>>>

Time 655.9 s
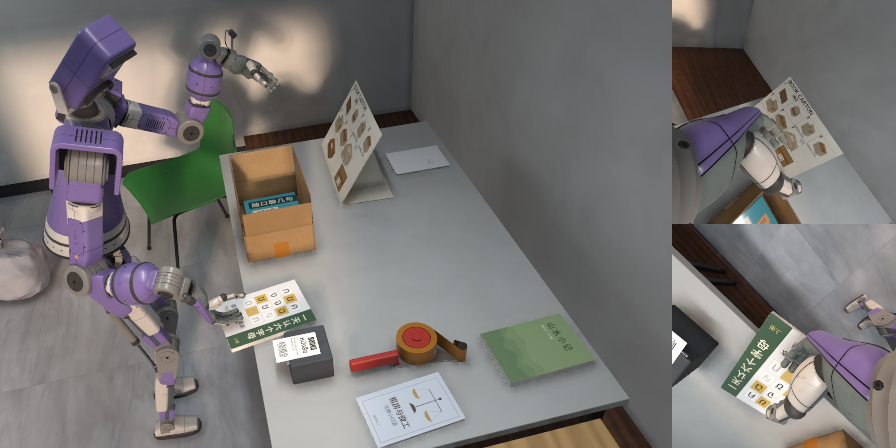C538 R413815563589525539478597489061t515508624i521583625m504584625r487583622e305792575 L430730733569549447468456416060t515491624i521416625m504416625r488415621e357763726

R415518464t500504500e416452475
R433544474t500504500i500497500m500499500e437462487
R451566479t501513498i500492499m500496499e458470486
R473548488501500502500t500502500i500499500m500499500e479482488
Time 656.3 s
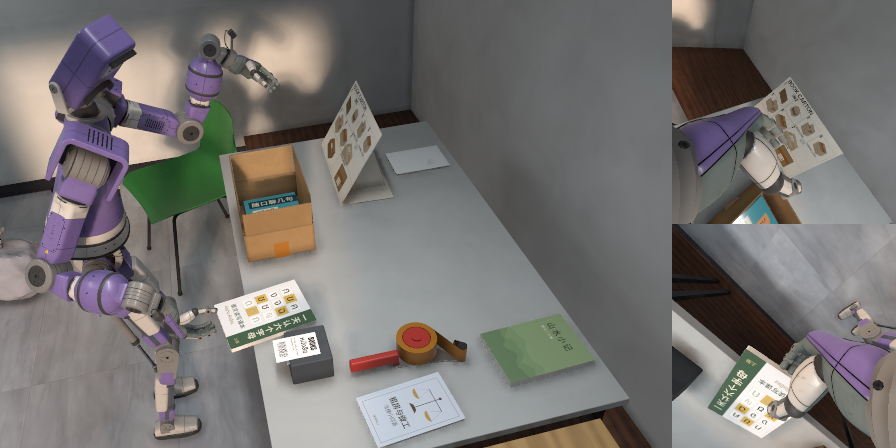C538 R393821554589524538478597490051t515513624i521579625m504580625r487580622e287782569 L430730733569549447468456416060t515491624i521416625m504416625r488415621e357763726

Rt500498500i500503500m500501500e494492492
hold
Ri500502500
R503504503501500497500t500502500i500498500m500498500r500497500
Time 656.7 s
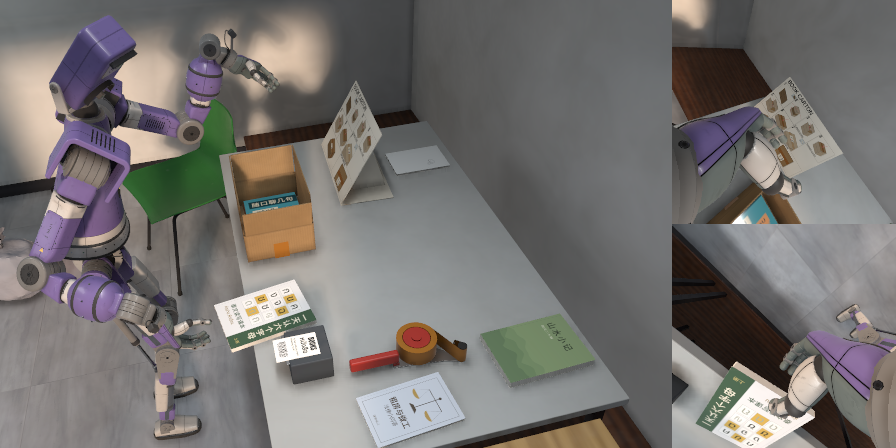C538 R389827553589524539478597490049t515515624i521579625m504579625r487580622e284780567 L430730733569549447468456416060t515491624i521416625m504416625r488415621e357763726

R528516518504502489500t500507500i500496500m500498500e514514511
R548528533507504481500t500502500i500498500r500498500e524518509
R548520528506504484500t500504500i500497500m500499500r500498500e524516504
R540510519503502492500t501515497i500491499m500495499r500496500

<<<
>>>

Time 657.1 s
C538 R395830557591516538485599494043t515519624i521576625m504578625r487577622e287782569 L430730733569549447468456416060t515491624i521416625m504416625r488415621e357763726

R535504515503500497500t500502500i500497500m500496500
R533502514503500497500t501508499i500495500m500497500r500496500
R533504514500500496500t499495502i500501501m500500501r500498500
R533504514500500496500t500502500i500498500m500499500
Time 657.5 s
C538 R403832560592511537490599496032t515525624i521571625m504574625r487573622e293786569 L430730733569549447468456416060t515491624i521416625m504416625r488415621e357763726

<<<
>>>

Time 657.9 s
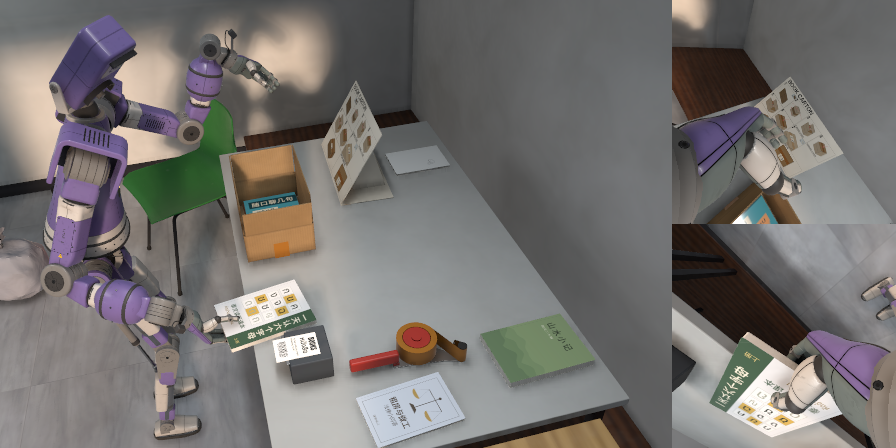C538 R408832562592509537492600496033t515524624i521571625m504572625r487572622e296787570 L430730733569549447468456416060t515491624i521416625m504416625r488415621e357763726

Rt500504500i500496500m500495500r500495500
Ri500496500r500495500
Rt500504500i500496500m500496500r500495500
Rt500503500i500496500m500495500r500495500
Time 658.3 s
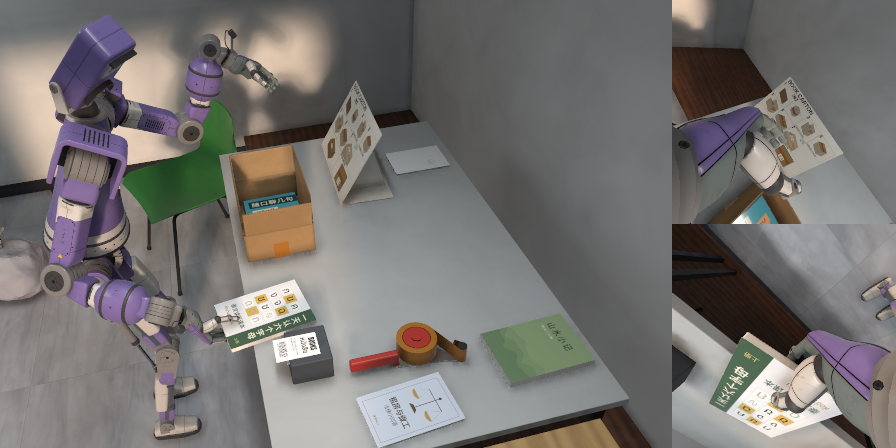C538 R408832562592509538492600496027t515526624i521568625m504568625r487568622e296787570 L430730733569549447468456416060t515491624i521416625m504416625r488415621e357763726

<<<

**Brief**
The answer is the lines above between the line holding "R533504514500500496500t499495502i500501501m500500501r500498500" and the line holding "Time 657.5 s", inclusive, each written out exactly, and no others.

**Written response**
R533504514500500496500t499495502i500501501m500500501r500498500
R533504514500500496500t500502500i500498500m500499500
Time 657.5 s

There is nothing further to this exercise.